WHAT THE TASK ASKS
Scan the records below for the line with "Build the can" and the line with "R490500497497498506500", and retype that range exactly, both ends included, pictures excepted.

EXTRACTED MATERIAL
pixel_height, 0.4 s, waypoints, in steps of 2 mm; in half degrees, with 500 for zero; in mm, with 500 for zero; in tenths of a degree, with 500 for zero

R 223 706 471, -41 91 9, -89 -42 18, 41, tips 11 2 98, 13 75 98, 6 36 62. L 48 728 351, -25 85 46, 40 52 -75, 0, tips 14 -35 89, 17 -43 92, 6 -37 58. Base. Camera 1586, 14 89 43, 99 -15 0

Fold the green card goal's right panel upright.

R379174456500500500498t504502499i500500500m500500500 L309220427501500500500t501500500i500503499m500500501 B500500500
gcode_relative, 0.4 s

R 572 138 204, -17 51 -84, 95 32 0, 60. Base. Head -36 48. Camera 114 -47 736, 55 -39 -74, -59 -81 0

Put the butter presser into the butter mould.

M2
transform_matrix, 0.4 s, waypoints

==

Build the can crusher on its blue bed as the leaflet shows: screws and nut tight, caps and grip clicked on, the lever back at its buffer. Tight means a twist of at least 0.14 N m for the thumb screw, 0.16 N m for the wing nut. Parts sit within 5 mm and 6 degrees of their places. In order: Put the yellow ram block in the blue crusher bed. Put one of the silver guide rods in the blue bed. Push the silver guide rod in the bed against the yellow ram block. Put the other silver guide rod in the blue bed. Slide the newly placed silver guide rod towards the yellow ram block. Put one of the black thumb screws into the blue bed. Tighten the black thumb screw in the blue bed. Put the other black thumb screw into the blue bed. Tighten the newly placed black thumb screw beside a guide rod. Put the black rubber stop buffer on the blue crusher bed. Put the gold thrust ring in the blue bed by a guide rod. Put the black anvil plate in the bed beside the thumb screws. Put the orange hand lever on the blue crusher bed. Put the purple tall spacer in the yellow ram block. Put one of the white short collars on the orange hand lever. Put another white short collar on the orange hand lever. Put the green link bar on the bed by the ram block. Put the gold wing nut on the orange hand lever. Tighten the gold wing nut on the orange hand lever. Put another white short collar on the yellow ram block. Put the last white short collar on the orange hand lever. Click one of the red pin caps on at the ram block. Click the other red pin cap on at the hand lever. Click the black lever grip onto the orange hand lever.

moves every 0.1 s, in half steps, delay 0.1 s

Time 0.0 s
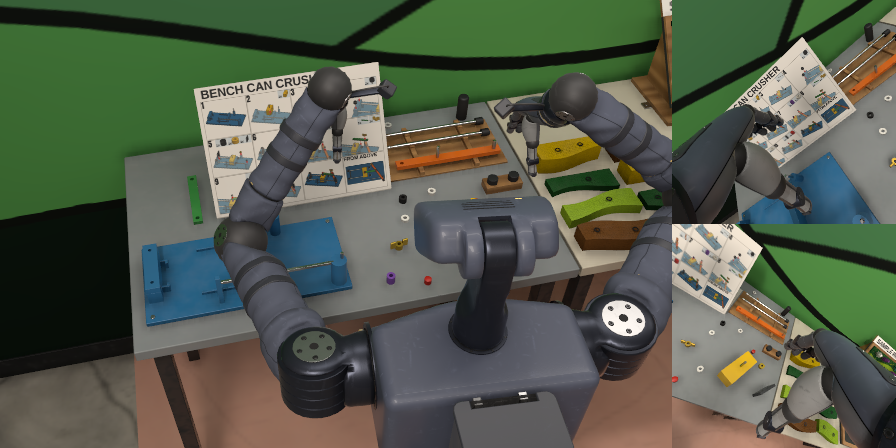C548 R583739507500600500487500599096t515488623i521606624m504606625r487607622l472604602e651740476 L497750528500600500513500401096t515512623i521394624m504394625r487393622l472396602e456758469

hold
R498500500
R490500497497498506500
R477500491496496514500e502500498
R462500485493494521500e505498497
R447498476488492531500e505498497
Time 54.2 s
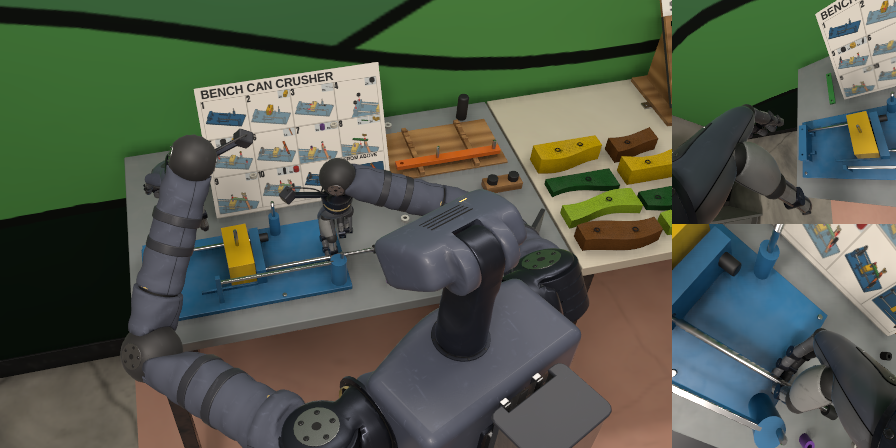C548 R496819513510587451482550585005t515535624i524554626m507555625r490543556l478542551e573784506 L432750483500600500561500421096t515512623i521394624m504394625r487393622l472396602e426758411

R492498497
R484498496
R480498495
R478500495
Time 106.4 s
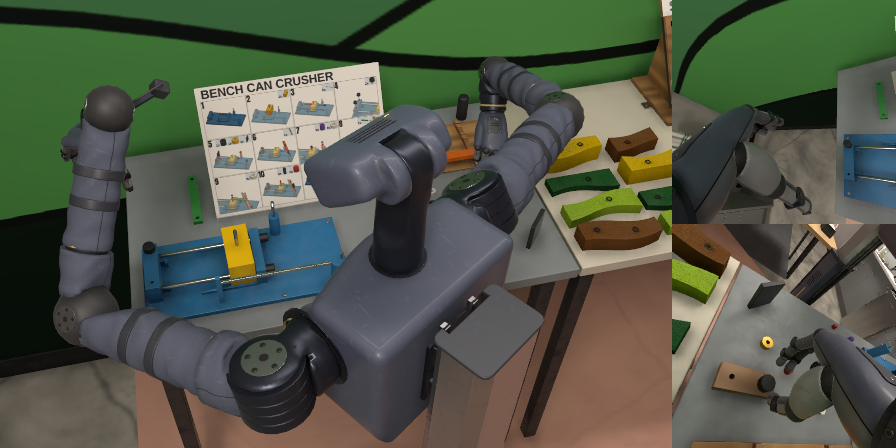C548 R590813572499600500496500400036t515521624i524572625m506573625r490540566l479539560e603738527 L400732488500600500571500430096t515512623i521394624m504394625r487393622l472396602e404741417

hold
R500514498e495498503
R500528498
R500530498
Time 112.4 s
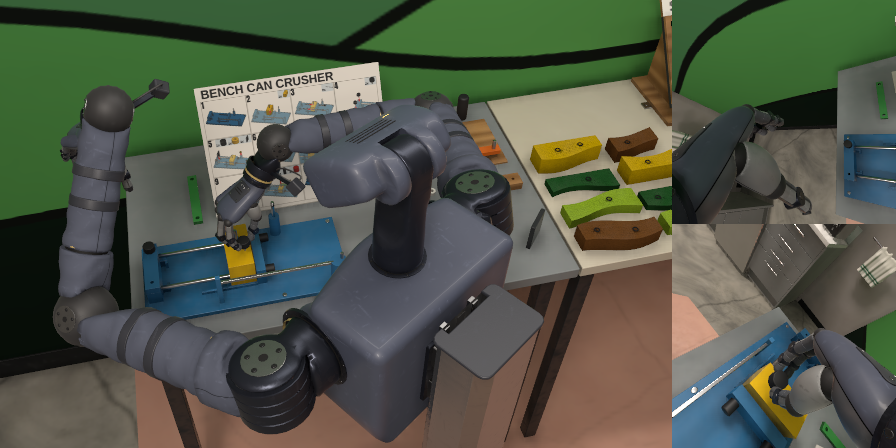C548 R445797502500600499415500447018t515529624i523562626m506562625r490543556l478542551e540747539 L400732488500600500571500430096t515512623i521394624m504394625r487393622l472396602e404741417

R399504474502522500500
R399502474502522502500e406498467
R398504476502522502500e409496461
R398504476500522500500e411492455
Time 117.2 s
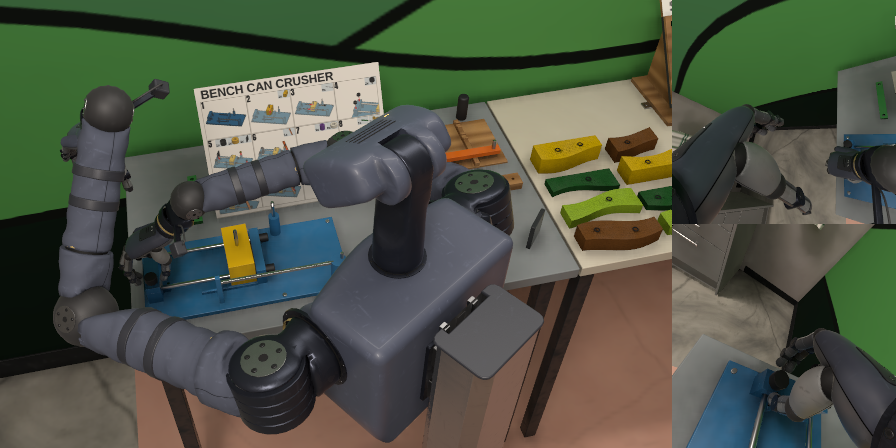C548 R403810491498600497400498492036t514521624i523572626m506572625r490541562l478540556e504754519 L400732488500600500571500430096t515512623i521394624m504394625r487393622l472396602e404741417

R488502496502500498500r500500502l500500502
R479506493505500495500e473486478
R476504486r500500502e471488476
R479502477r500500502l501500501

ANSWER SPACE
Build the can crusher on its blue bed as the leaflet shows: screws and nut tight, caps and grip clicked on, the lever back at its buffer. Tight means a twist of at least 0.14 N m for the thumb screw, 0.16 N m for the wing nut. Parts sit within 5 mm and 6 degrees of their places. In order: Put the yellow ram block in the blue crusher bed. Put one of the silver guide rods in the blue bed. Push the silver guide rod in the bed against the yellow ram block. Put the other silver guide rod in the blue bed. Slide the newly placed silver guide rod towards the yellow ram block. Put one of the black thumb screws into the blue bed. Tighten the black thumb screw in the blue bed. Put the other black thumb screw into the blue bed. Tighten the newly placed black thumb screw beside a guide rod. Put the black rubber stop buffer on the blue crusher bed. Put the gold thrust ring in the blue bed by a guide rod. Put the black anvil plate in the bed beside the thumb screws. Put the orange hand lever on the blue crusher bed. Put the purple tall spacer in the yellow ram block. Put one of the white short collars on the orange hand lever. Put another white short collar on the orange hand lever. Put the green link bar on the bed by the ram block. Put the gold wing nut on the orange hand lever. Tighten the gold wing nut on the orange hand lever. Put another white short collar on the yellow ram block. Put the last white short collar on the orange hand lever. Click one of the red pin caps on at the ram block. Click the other red pin cap on at the hand lever. Click the black lever grip onto the orange hand lever.

moves every 0.1 s, in half steps, delay 0.1 s

Time 0.0 s
C548 R583739507500600500487500599096t515488623i521606624m504606625r487607622l472604602e651740476 L497750528500600500513500401096t515512623i521394624m504394625r487393622l472396602e456758469

hold
R498500500
R490500497497498506500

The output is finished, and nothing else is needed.